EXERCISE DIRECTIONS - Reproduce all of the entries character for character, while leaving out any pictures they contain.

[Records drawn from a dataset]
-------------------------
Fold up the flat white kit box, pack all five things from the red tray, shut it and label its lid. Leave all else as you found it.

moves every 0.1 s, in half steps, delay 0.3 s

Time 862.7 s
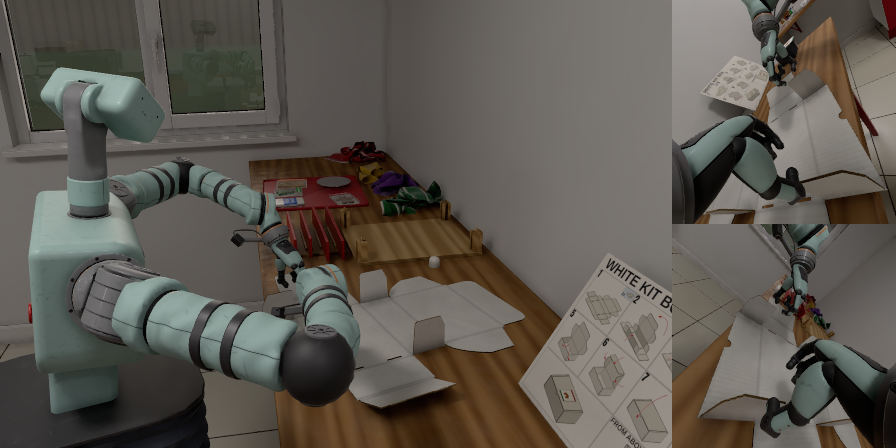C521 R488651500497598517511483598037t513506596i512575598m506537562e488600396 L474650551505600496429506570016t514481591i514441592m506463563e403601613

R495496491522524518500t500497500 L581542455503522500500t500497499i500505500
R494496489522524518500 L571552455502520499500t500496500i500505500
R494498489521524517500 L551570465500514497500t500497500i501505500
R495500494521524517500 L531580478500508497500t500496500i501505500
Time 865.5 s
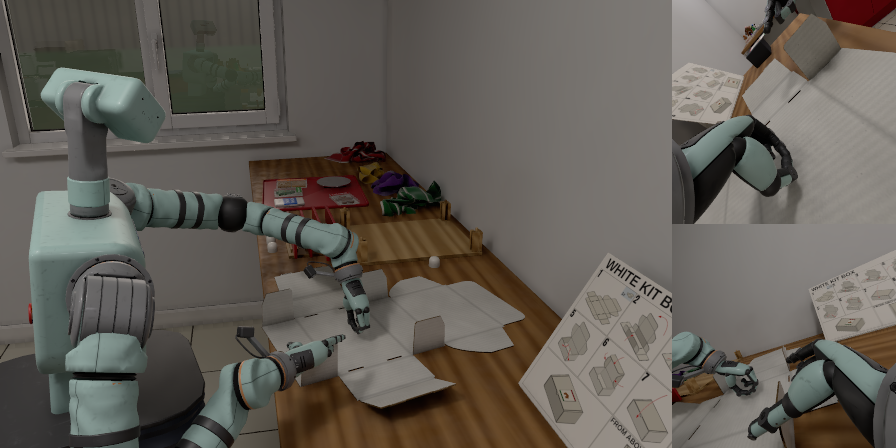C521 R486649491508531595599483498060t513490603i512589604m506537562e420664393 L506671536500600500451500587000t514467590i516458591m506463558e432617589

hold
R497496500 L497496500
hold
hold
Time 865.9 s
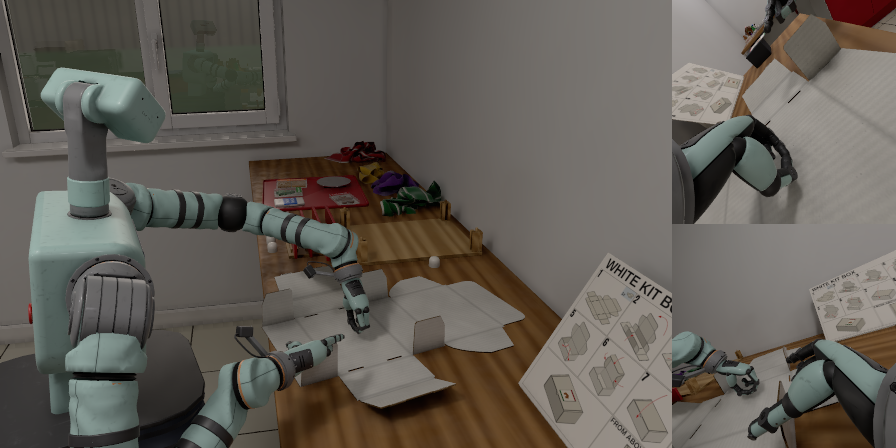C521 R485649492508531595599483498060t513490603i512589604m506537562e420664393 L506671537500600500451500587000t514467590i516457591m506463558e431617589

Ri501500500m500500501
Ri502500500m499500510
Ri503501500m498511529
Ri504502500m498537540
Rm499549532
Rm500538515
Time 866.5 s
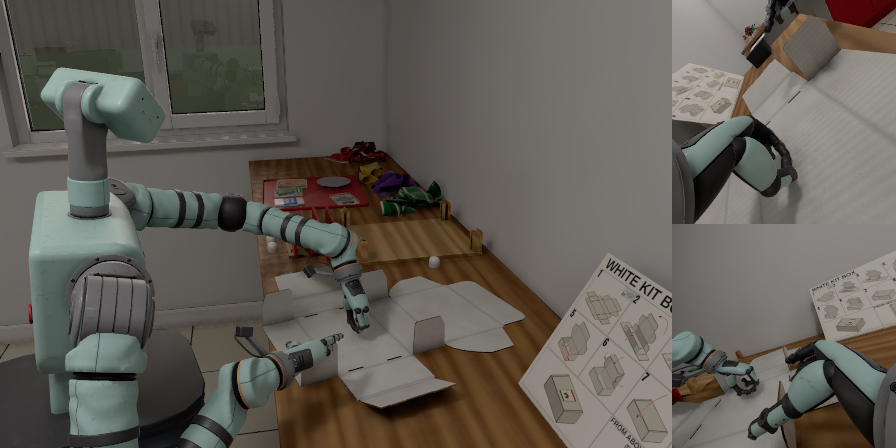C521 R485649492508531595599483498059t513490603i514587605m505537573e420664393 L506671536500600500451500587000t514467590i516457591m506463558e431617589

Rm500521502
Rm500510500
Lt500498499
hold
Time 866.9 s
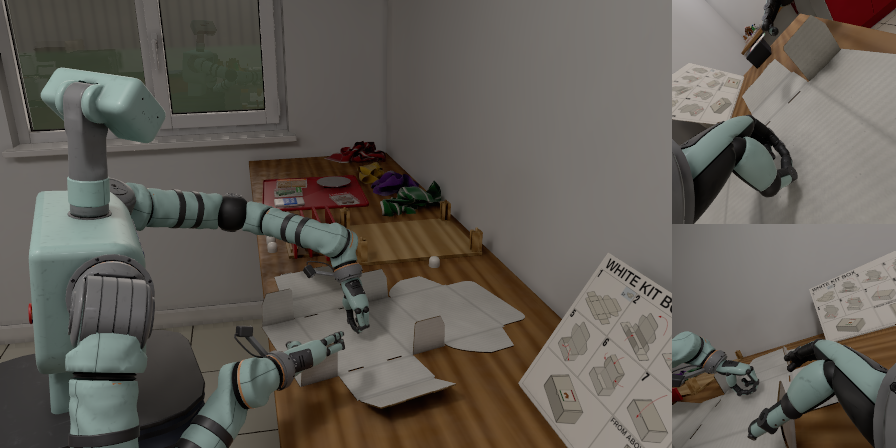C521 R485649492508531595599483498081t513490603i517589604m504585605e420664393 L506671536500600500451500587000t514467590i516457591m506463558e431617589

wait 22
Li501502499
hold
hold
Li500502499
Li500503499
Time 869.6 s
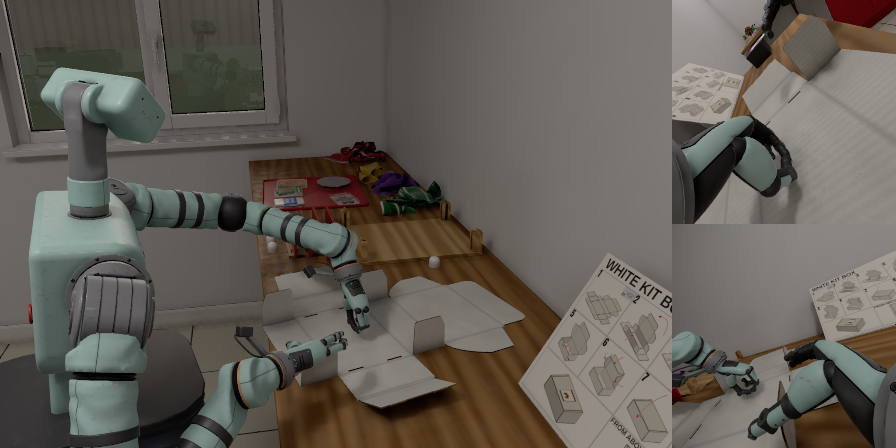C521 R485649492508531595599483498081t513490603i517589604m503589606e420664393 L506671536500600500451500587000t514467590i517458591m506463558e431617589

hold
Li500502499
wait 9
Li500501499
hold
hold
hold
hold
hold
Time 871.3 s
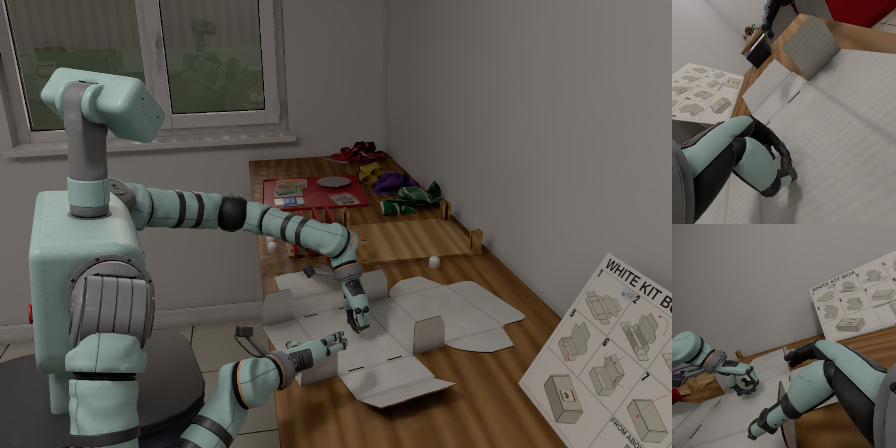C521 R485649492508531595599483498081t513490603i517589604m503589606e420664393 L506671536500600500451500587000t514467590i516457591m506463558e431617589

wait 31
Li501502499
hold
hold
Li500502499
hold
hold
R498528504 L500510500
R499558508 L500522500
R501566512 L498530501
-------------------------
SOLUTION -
Fold up the flat white kit box, pack all five things from the red tray, shut it and label its lid. Leave all else as you found it.

moves every 0.1 s, in half steps, delay 0.3 s

Time 862.7 s
C521 R488651500497598517511483598037t513506596i512575598m506537562e488600396 L474650551505600496429506570016t514481591i514441592m506463563e403601613

R495496491522524518500t500497500 L581542455503522500500t500497499i500505500
R494496489522524518500 L571552455502520499500t500496500i500505500
R494498489521524517500 L551570465500514497500t500497500i501505500
R495500494521524517500 L531580478500508497500t500496500i501505500
Time 865.5 s
C521 R486649491508531595599483498060t513490603i512589604m506537562e420664393 L506671536500600500451500587000t514467590i516458591m506463558e432617589

hold
R497496500 L497496500
hold
hold
Time 865.9 s
C521 R485649492508531595599483498060t513490603i512589604m506537562e420664393 L506671537500600500451500587000t514467590i516457591m506463558e431617589

Ri501500500m500500501
Ri502500500m499500510
Ri503501500m498511529
Ri504502500m498537540
Rm499549532
Rm500538515
Time 866.5 s
C521 R485649492508531595599483498059t513490603i514587605m505537573e420664393 L506671536500600500451500587000t514467590i516457591m506463558e431617589

Rm500521502
Rm500510500
Lt500498499
hold
Time 866.9 s
C521 R485649492508531595599483498081t513490603i517589604m504585605e420664393 L506671536500600500451500587000t514467590i516457591m506463558e431617589

wait 22
Li501502499
hold
hold
Li500502499
Li500503499
Time 869.6 s
C521 R485649492508531595599483498081t513490603i517589604m503589606e420664393 L506671536500600500451500587000t514467590i517458591m506463558e431617589

hold
Li500502499
wait 9
Li500501499
hold
hold
hold
hold
hold
Time 871.3 s
C521 R485649492508531595599483498081t513490603i517589604m503589606e420664393 L506671536500600500451500587000t514467590i516457591m506463558e431617589

wait 31
Li501502499
hold
hold
Li500502499
hold
hold
R498528504 L500510500
R499558508 L500522500
R501566512 L498530501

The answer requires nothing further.